Studies on oxidative phosphorylation have shown that metabolic rate is a major indicator of heat acclimation (Rolfe and Brown, 1997; Seebacher et al., 2009, 2010). Under different conditions of heat stress and heat acclimation, numerous indicators, such as the metabolism of an organism, are widely different. Studies on metabolic capacity have demonstrated that cytochrome c oxidase (COX-respiratory complex IV) sensitivity/activation increases under heat stress (Seebacher, 2009; Seebacher et al., 2009). These results were consistent with a preference of cells for OXPHOS under heat stress (Sajjanar et al., 2019).

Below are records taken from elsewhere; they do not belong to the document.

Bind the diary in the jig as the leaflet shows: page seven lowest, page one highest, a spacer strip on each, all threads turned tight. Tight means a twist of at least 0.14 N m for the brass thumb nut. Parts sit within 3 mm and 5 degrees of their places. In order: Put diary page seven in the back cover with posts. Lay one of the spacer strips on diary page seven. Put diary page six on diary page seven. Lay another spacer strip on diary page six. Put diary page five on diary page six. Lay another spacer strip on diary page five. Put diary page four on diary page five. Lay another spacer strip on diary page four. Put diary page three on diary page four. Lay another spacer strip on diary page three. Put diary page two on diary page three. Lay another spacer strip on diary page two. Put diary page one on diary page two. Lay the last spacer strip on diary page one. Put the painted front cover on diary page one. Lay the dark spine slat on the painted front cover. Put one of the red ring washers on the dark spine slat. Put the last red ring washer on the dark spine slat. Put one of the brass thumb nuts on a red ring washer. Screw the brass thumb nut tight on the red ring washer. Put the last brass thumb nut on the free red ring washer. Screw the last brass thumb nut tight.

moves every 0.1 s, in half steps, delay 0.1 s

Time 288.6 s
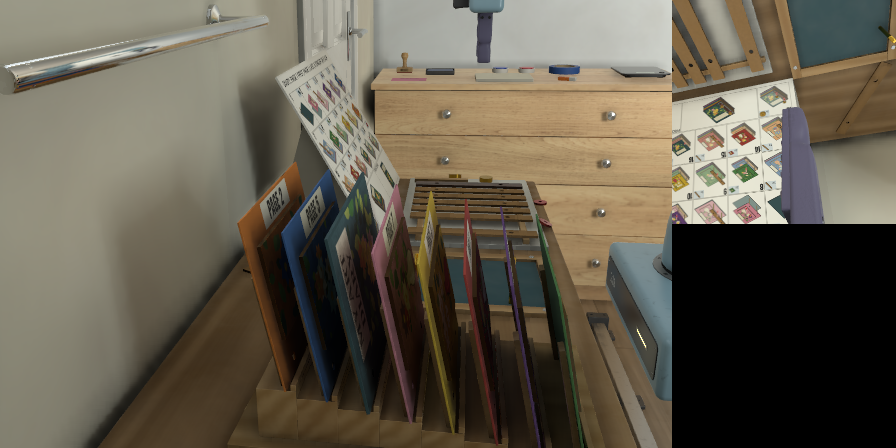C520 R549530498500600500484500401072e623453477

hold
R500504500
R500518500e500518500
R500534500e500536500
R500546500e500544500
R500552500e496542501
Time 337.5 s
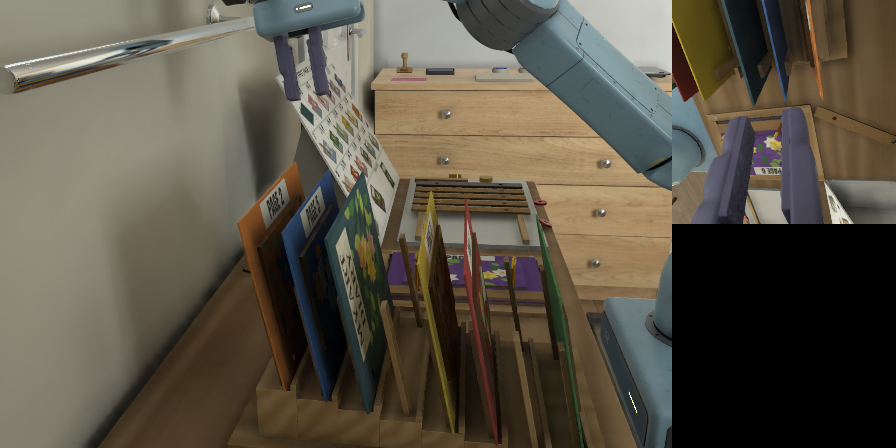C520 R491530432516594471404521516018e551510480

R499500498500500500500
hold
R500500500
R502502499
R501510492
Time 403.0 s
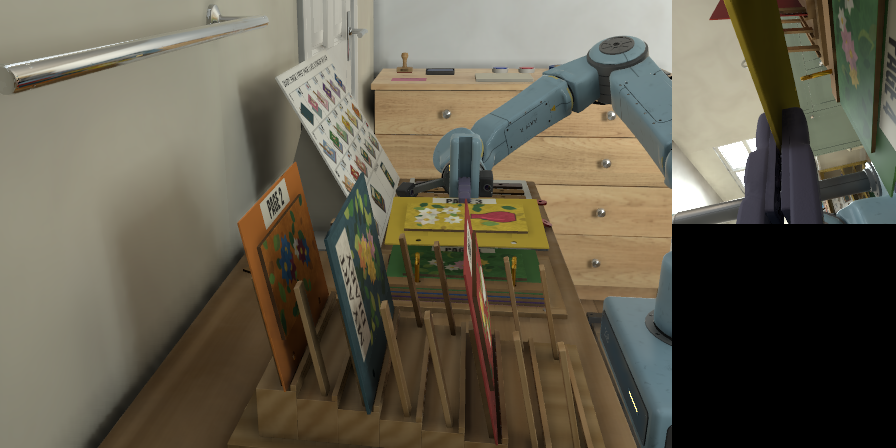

In contrast, the expression of cytochrome c oxidase, citrate synthase, and proliferator-activated receptor γ coactivator 1α-a (PGC-1α) decreases in heat-acclimated organisms (Horowitz, 2014). Combined with larger HSP reserves in acclimation organism discussed above and that HSP70 was found to inhibit OXPHOS, we make a hypothesis that HSP70 inhibits OXPHOS in the acclimation organism and simultaneously enhances glycolysis to compensate the ATP unbalance (Wang et al., 2012). The OXPHOS complex exhibits different regulatory mechanisms under heat stress and heat acclimation. Another explanation states that heat acclimation reduces the thermal sensitivity of respiration of freshwater and marine animals to temperature changes that, in turn, decreases mitochondrial energy metabolism (Seebacher et al., 2014).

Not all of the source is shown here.